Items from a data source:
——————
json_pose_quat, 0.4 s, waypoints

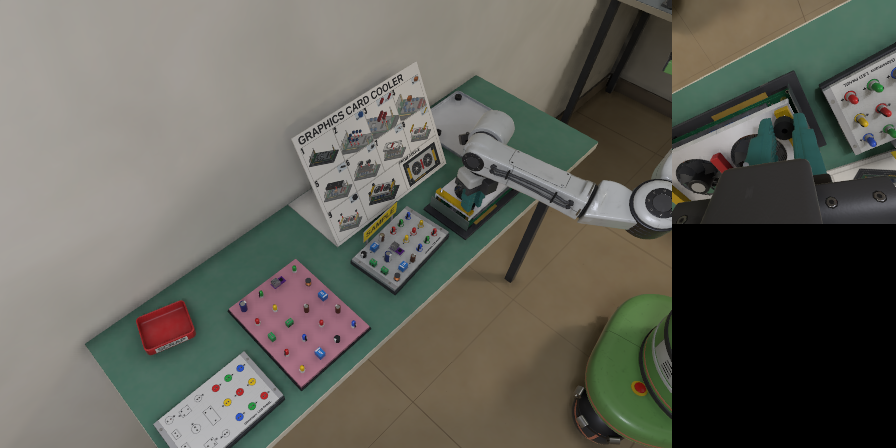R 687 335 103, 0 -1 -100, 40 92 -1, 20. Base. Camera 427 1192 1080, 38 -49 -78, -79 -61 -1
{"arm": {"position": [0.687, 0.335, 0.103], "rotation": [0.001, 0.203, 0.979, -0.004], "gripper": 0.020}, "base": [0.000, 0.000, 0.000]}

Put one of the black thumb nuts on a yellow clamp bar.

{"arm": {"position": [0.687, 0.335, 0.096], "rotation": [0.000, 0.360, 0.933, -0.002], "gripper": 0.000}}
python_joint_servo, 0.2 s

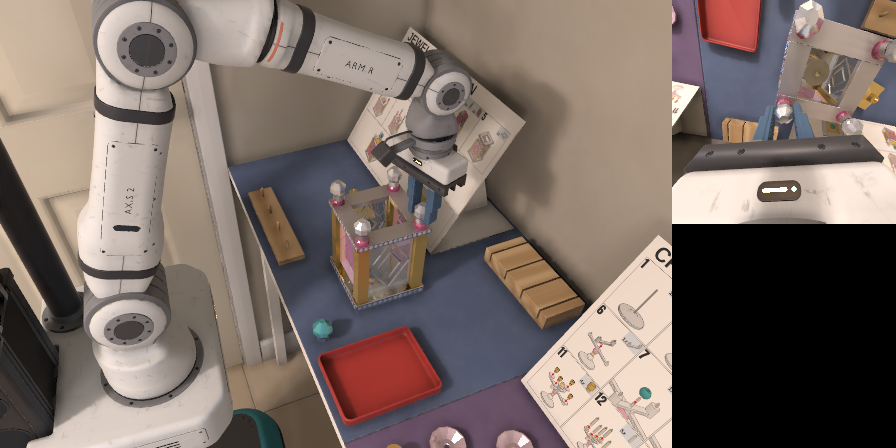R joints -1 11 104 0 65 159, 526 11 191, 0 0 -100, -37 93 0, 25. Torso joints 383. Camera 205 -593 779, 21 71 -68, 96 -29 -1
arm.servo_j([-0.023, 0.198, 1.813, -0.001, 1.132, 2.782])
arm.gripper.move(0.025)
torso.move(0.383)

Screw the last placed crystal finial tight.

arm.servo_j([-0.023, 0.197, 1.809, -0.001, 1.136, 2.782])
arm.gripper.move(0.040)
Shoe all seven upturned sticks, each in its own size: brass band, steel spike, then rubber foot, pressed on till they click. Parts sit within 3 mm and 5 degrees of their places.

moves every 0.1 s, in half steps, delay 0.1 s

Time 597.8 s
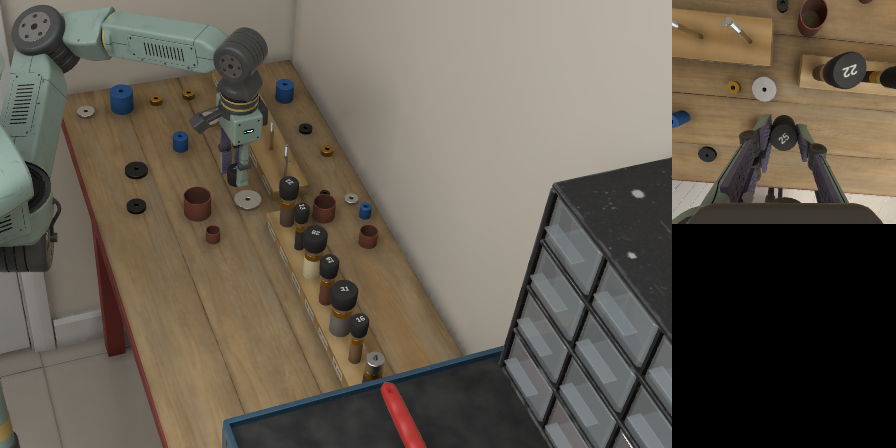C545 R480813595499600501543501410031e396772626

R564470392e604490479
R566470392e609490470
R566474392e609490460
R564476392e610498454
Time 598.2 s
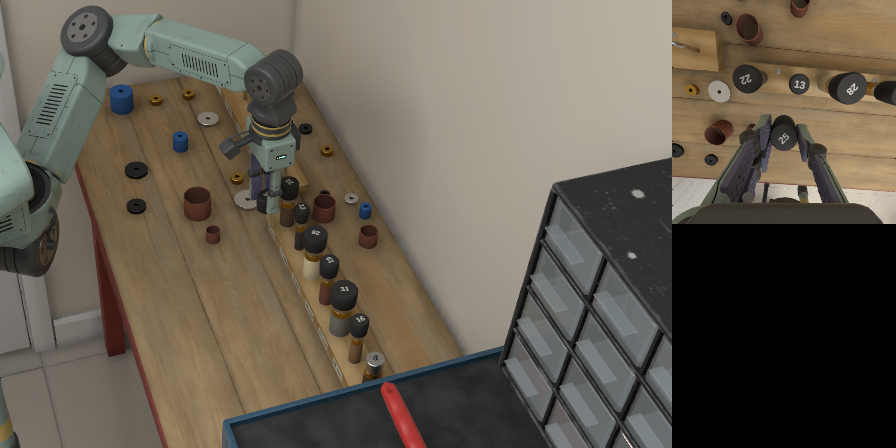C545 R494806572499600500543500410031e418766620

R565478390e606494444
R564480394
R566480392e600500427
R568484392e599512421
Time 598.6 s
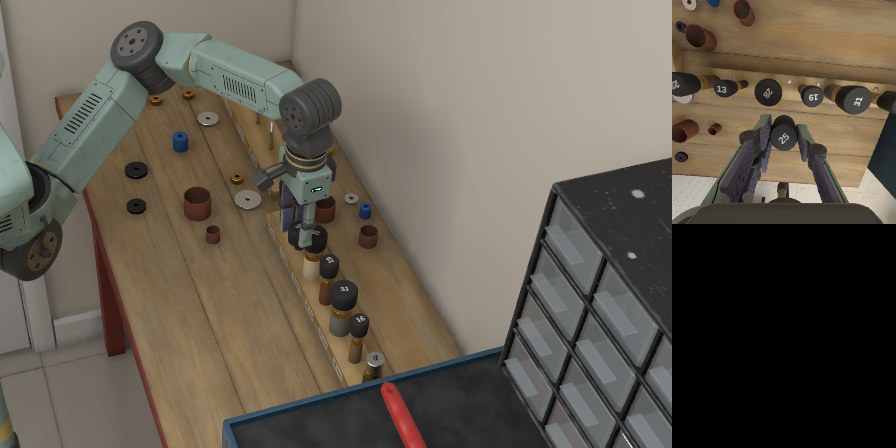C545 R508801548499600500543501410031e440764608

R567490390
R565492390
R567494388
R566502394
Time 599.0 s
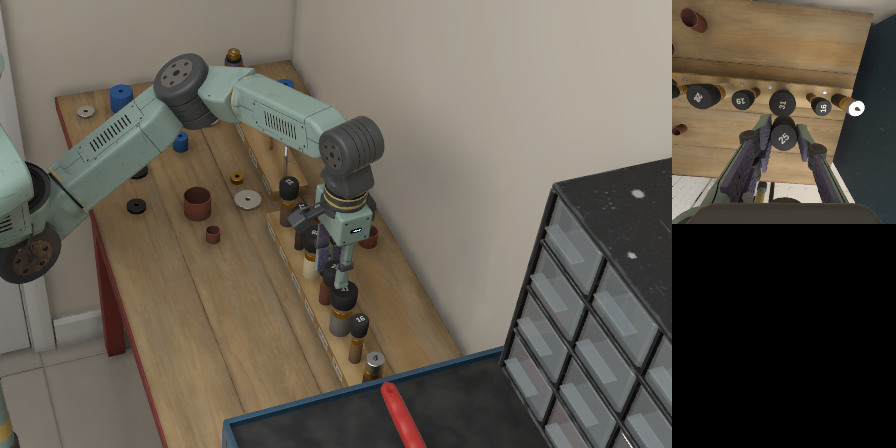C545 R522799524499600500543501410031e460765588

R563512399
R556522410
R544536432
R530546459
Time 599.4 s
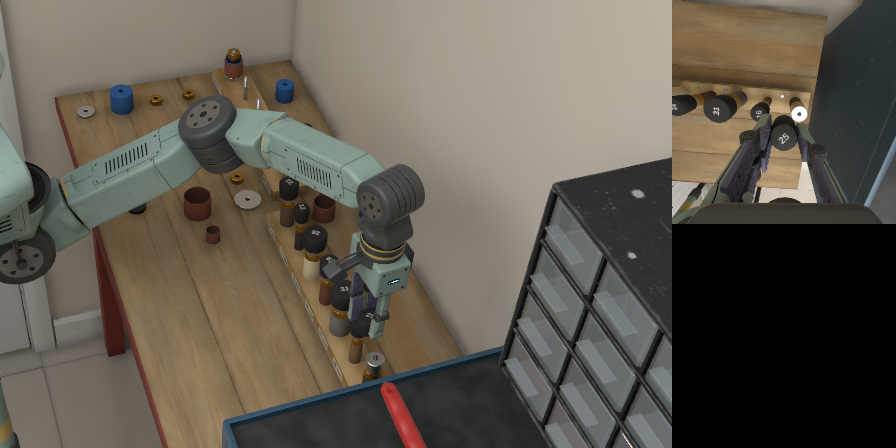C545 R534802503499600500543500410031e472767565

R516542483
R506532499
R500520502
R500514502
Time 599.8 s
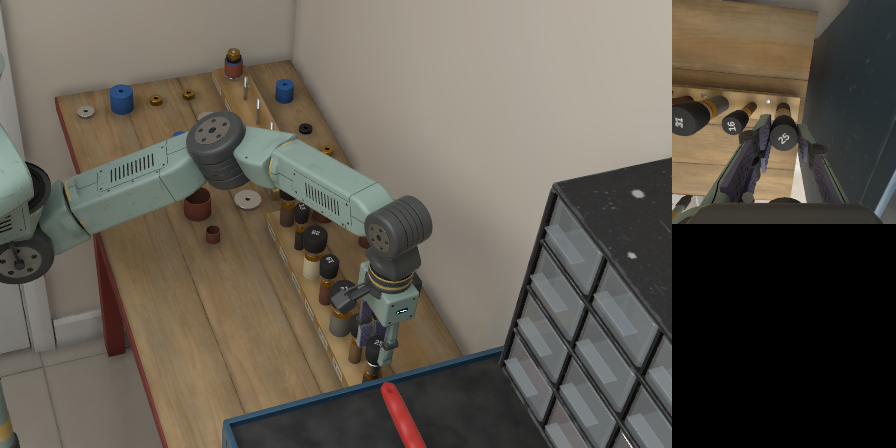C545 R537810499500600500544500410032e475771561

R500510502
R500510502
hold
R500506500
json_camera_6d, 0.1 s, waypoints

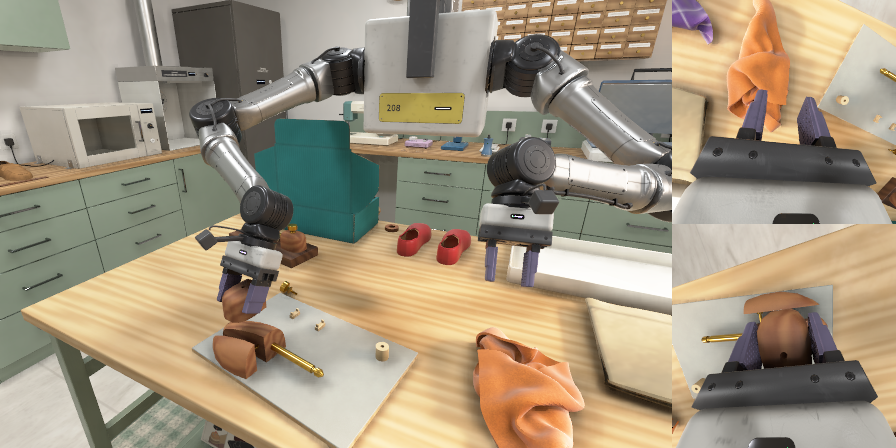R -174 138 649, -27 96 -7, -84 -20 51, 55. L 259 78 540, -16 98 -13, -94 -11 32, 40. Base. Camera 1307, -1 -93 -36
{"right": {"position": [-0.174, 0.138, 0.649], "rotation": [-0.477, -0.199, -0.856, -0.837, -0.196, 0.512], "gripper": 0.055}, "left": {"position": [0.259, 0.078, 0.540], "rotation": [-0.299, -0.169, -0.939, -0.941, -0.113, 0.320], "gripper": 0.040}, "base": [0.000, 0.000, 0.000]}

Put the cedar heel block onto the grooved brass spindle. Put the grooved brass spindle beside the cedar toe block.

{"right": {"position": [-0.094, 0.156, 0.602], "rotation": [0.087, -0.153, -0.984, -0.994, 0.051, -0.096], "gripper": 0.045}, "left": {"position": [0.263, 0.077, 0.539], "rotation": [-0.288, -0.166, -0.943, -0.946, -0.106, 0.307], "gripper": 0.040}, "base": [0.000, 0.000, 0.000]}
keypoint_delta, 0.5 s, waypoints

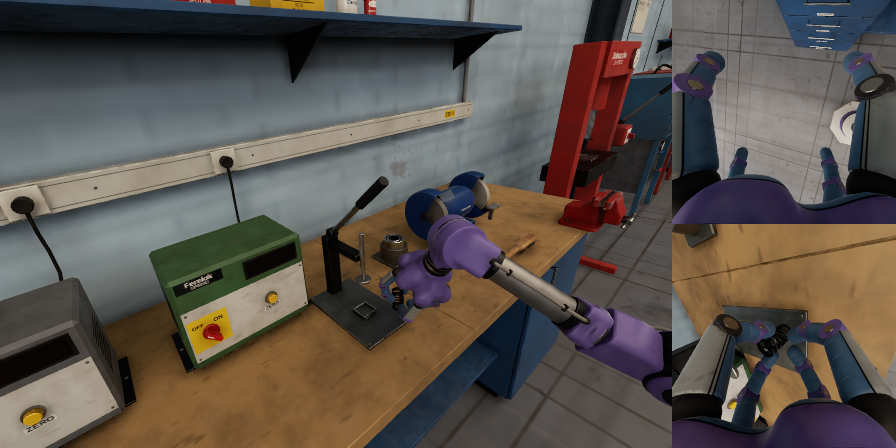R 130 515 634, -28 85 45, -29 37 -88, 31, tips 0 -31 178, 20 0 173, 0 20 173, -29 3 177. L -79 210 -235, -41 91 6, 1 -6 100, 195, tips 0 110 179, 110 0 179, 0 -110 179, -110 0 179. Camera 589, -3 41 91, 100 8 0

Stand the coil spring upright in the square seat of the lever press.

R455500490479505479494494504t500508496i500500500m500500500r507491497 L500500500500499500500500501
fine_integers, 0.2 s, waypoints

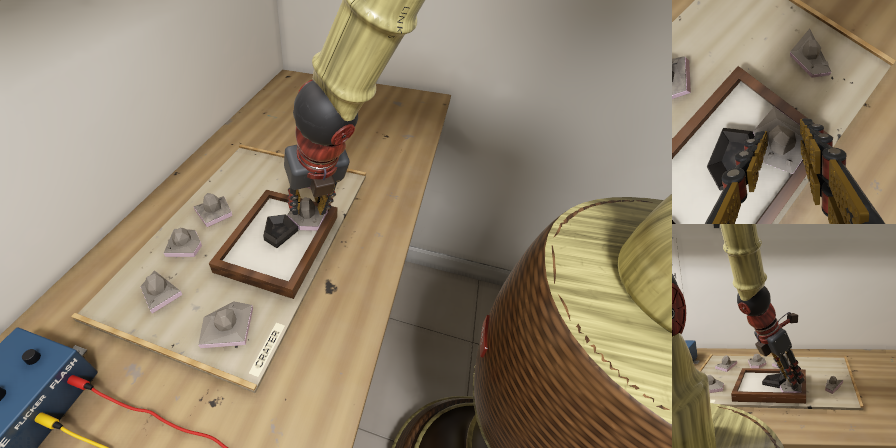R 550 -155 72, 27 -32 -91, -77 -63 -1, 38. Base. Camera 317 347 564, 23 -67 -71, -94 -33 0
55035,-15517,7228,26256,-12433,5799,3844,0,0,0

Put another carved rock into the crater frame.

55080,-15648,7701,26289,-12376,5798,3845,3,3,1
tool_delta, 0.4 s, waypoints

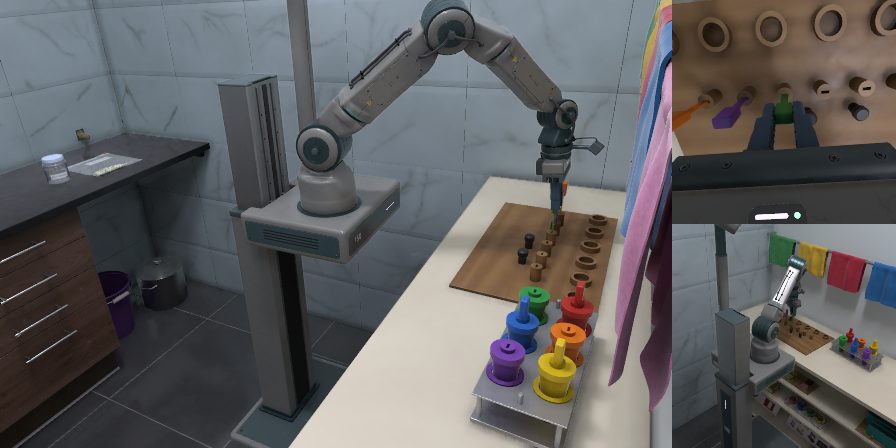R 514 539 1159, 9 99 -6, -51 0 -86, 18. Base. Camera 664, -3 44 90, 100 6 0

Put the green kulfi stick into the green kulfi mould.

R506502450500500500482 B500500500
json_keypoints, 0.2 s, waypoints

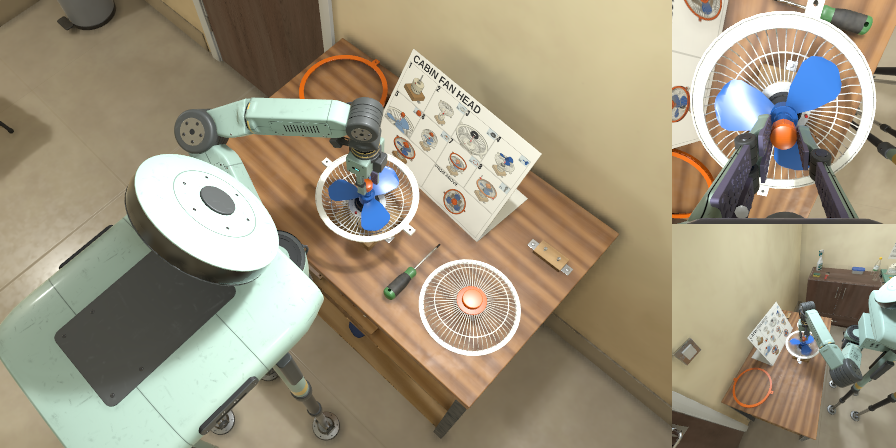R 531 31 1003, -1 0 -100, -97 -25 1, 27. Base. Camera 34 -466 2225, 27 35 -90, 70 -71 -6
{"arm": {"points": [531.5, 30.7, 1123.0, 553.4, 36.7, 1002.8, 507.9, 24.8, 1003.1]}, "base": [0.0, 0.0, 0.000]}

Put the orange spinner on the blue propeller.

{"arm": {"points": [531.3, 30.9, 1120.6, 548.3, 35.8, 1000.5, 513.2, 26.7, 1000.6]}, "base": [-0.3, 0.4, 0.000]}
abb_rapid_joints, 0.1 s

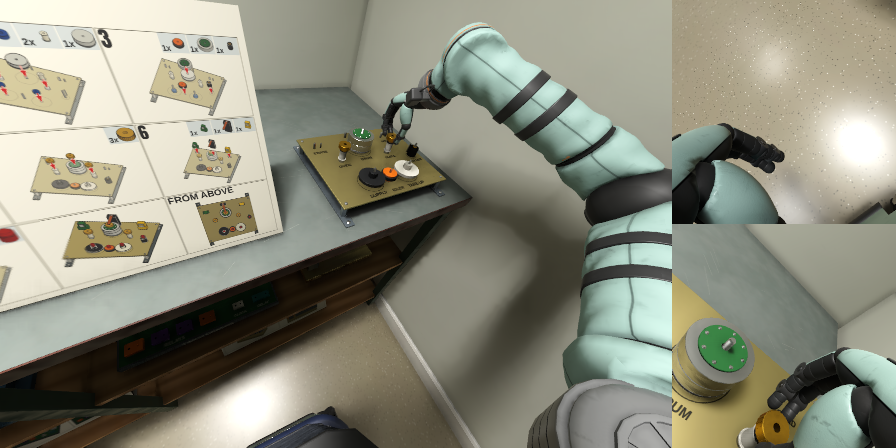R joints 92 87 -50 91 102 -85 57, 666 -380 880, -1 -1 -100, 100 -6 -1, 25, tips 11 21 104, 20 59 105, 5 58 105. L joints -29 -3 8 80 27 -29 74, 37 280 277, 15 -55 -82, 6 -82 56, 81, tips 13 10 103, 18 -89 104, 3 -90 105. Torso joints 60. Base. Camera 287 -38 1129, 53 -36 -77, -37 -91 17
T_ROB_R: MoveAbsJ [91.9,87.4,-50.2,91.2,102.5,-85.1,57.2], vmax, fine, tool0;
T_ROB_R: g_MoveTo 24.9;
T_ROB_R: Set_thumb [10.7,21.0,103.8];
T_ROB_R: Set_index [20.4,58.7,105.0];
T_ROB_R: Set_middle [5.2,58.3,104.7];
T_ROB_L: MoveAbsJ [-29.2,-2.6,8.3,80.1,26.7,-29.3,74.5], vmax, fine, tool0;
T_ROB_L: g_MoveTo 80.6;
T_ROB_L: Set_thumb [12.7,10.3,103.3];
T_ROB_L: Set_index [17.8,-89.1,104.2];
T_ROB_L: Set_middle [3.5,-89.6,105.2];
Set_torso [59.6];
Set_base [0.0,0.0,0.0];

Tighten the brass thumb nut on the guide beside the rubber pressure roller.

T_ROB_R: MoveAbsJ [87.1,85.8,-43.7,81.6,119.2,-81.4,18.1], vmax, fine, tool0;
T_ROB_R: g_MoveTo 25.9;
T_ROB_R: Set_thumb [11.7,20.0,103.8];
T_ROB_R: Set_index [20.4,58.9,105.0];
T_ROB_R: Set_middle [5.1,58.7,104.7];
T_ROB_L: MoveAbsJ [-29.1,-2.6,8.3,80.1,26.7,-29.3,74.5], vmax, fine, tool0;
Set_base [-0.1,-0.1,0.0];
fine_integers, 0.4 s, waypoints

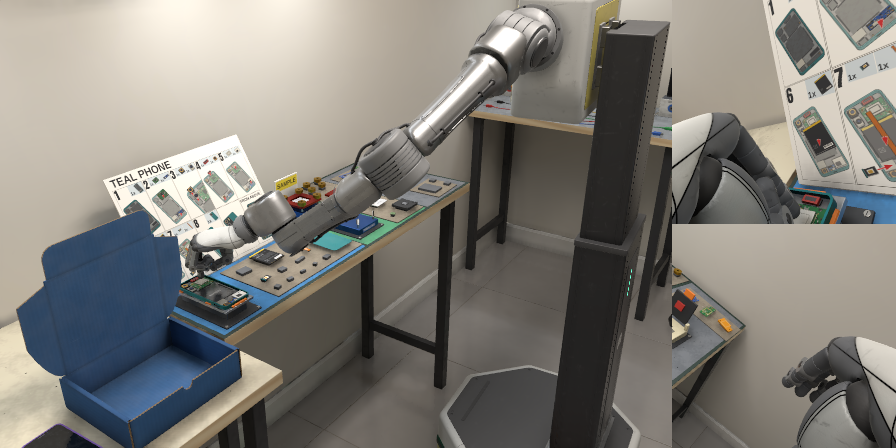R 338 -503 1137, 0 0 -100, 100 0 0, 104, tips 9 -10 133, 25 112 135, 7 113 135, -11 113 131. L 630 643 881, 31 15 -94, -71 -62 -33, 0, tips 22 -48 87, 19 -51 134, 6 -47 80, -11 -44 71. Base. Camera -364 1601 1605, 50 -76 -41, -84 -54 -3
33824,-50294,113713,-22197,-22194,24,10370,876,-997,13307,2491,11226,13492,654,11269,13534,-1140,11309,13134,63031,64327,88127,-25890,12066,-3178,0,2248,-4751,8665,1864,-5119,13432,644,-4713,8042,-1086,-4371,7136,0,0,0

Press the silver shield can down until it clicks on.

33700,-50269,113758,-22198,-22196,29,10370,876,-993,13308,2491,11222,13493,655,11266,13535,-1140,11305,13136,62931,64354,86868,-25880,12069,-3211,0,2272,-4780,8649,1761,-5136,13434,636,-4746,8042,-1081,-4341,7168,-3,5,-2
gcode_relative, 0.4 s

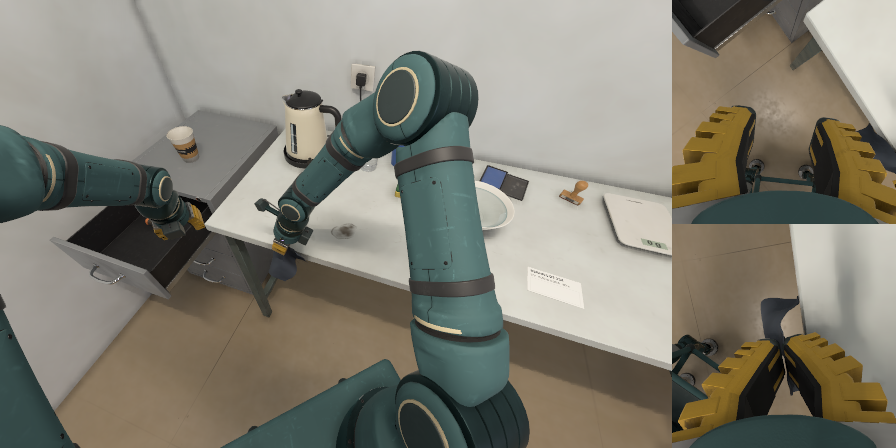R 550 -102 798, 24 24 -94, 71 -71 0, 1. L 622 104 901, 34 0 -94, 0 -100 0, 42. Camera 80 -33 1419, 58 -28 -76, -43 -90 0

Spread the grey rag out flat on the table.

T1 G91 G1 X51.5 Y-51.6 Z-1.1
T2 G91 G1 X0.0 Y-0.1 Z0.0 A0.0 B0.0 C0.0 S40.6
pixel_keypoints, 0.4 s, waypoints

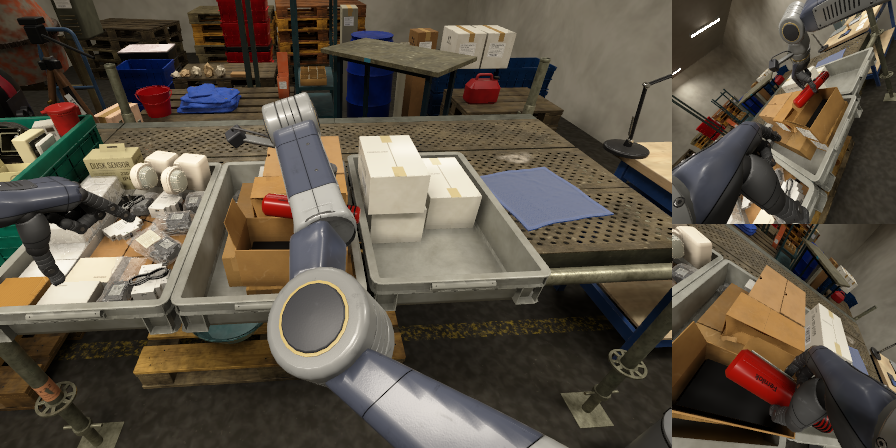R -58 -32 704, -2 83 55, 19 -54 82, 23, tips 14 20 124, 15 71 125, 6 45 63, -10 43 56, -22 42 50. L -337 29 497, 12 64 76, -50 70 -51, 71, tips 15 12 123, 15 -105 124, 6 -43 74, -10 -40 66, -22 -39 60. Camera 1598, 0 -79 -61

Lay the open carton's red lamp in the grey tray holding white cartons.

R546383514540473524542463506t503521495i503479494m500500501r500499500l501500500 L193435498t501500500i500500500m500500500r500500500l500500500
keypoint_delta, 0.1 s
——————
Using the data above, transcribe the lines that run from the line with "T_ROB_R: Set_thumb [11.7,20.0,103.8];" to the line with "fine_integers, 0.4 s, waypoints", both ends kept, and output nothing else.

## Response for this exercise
T_ROB_R: Set_thumb [11.7,20.0,103.8];
T_ROB_R: Set_index [20.4,58.9,105.0];
T_ROB_R: Set_middle [5.1,58.7,104.7];
T_ROB_L: MoveAbsJ [-29.1,-2.6,8.3,80.1,26.7,-29.3,74.5], vmax, fine, tool0;
Set_base [-0.1,-0.1,0.0];
fine_integers, 0.4 s, waypoints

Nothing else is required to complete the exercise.